Clinical Trial to Assess Safety and Efficacy of Combination Therapy: Hydroxychloroquine, Pegylated Interferon Alpha-2a and Ribavirin in Chronic Hepatitis C Subjects Non-responders to the Standard of Care Therapy.

Sheba Medical Center

Status and phase

Unknown

Phase 2

Phase 1

Conditions

Chronic Hepatitis C

Treatments

Biological: Hydroxychloroquine (HCQ), Pegylated Interferon Alpha-2a (Peg-IFN alpha-2a) and Ribavirin

Study type

Interventional

Funder types

Other

Identifiers

NCT01272310

SHEBA-10-8033-YM-CTIL

HCQ-001-IL

Details and patient eligibility

About

The study is aimed to investigate the safety, tolerability and efficacy of a fixed dose combination therapy of: Hydroxychloroquine (HCQ), Pegylated Interferon Alpha-2a (PEG-IFN alpha-2a) and Ribavirin (RBV) in Chronic Hepatitis C Genotype 1 Infected adult subjects who failed to respond following a course of PEG-IFN and RBV Therapy.

Full description

This is a phase I/II, open clinical trial to assess the safety, tolerability and preliminary efficacy data of a fixed dose combination therapy of: HCQ, Peg-IFN alpha-2a and RBV in chronic hepatitis C genotype 1 infected subjects who failed to respond following a course of Peg-IFN and RBV Therapy (SoC).

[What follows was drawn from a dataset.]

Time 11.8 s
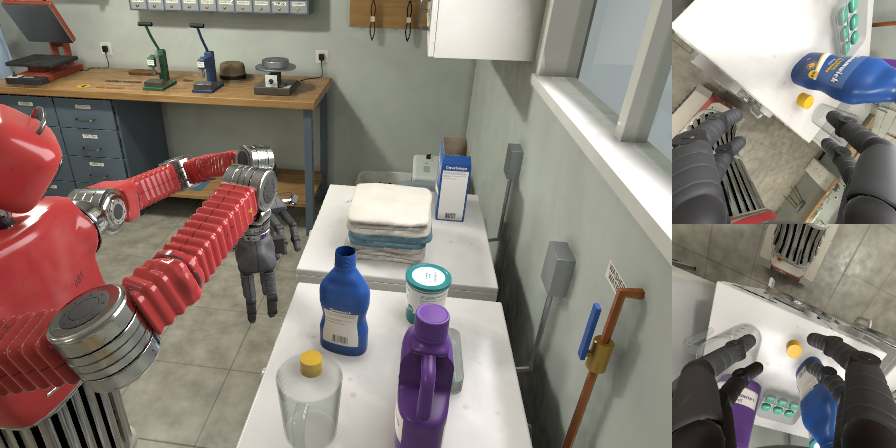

The study is a single center trial to be conducted at the Department of Gastroenterology & Hepatology, at Sheba Medical Center, Tel Hashomer, Israel.

Overall, thirty six (36) patients will be recruited. All patients enrolled will have a documented history of chronic HCV disease and being non-responder on earlier Peg-IFN based treatment lasting for at least 12 consecutive weeks prior to study enrolment.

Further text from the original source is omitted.